By MSW Add a Comment 21 Min Read
The Rani1858 – A New Rebellion

Governor-General of British territories in India Charles Canning’s next decision meant that, instead of a series of mopping-up operations, conducted in the next campaigning season when Campbell had originally intended to take Lucknow, the British were suddenly faced by a whole new rebellion, requiring them once more to fight on through the hot weather and the monsoon. As a collective punishment for the support that so many taluqdars of Awadh had given to the cause of their deposed king, Canning issued a proclamation that all except for six named individuals would have their land-holdings resumed. Other than a promise of life and liberty to those who were not personally implicated in murder, the only concession offered was that dispossessed taluqdars should depend on the justice and mercy of the British government.
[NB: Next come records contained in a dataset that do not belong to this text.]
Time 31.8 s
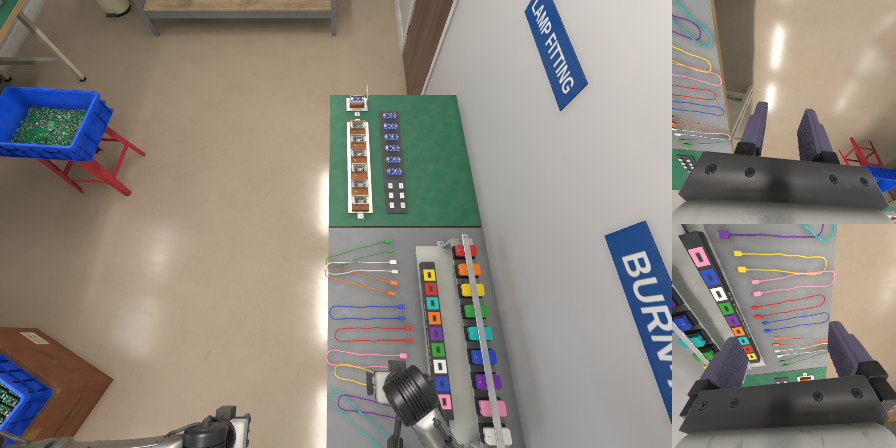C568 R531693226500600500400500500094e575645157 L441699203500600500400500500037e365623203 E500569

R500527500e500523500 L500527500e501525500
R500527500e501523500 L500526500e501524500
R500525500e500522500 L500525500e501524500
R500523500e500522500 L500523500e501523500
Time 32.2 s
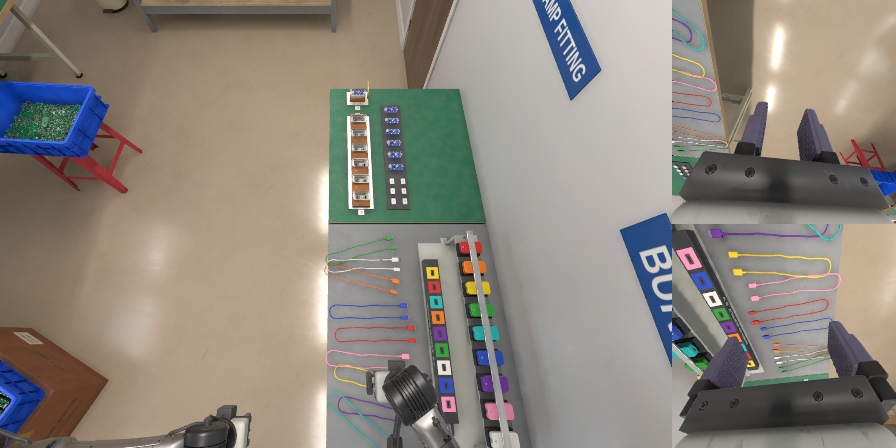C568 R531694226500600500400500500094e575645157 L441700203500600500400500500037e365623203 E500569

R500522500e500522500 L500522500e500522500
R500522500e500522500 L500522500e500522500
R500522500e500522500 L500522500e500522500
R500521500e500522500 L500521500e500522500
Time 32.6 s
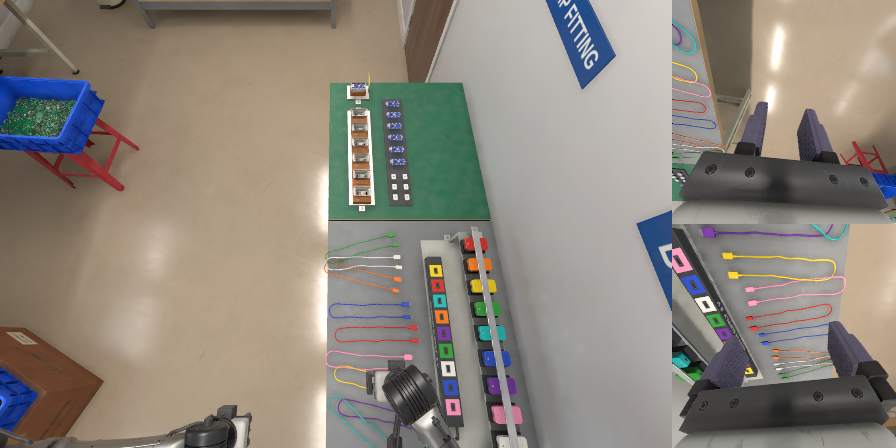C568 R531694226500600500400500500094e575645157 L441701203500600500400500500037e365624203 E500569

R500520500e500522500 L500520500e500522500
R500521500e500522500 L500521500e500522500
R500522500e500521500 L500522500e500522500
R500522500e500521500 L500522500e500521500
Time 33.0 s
In view of its previous dealings with Awadh, he might as well have said they should depend on the mildness of the summer sun or the gentleness of the monsoon rain. The result, as Outram and John Lawrence warned him would be the case, was to drive those who had previously been in arms to a more determined resistance. Those who had been neutral, or had helped British fugitives, took up arms themselves rather than suffer the loss of their place in the world. The insurgents who had been driven from Lucknow, instead of quietly dispersing to their homes, remained in the field with renewed hope.

Canning had prepared this proclamation long in advance and only waited for the recovery of Lucknow before issuing it, on the grounds that such leniency as it contained would otherwise be regarded as evidence of British weakness. He sent it to London for approval, unaware that Palmerston’s administration had fallen on 12 February 1858 and the Conservatives had returned to office after a generation in opposition. The new President of the Board of Control, Lord Ellenborough, a former Governor-General of India, wrote to Canning on 24 March saying that, once Lucknow was taken, Awadh should be treated with the conventions appropriate to a country conquered after defending itself to the last in a desperate war, rather than those applicable to the suppression of mutiny and rebellion. He was appalled when he received on 12 April the terms of the Awadh declaration, sent long before Canning knew of the change of ministry. It was especially unexpected given that Canning had previously insisted that no one be punished without due process, if only to avoid alienating the many respectable Indians who supported the maintenance of British rule (a policy pilloried in The Times and Punch as `The Clemency of Canning’). In a minute denouncing Dalhousie’s annexation of Awadh as based on fraud and deception, Ellenborough said that hostilities there `had rather the character of legitimate war than of rebellion’. Canning was told that the ministers wished to see British rule in India rest upon the willing obedience of a contented people. `There cannot be contentment where there is general confiscation.’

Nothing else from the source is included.